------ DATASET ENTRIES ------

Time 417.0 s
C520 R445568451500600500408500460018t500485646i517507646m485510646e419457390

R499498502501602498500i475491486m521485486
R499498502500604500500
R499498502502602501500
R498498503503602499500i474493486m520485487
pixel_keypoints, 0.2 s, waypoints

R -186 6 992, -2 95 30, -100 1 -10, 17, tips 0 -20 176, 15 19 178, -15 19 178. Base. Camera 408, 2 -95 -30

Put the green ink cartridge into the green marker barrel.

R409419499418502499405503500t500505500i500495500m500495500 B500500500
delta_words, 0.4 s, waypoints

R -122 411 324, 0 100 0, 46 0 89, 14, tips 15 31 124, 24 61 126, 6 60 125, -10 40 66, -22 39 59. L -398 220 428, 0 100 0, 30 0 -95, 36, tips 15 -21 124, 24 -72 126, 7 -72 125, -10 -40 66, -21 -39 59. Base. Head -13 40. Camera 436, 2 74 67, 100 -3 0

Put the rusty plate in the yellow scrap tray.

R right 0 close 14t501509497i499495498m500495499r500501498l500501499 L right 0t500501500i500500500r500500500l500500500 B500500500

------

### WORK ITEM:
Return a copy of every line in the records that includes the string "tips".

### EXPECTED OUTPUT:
R -186 6 992, -2 95 30, -100 1 -10, 17, tips 0 -20 176, 15 19 178, -15 19 178. Base. Camera 408, 2 -95 -30
R -122 411 324, 0 100 0, 46 0 89, 14, tips 15 31 124, 24 61 126, 6 60 125, -10 40 66, -22 39 59. L -398 220 428, 0 100 0, 30 0 -95, 36, tips 15 -21 124, 24 -72 126, 7 -72 125, -10 -40 66, -21 -39 59. Base. Head -13 40. Camera 436, 2 74 67, 100 -3 0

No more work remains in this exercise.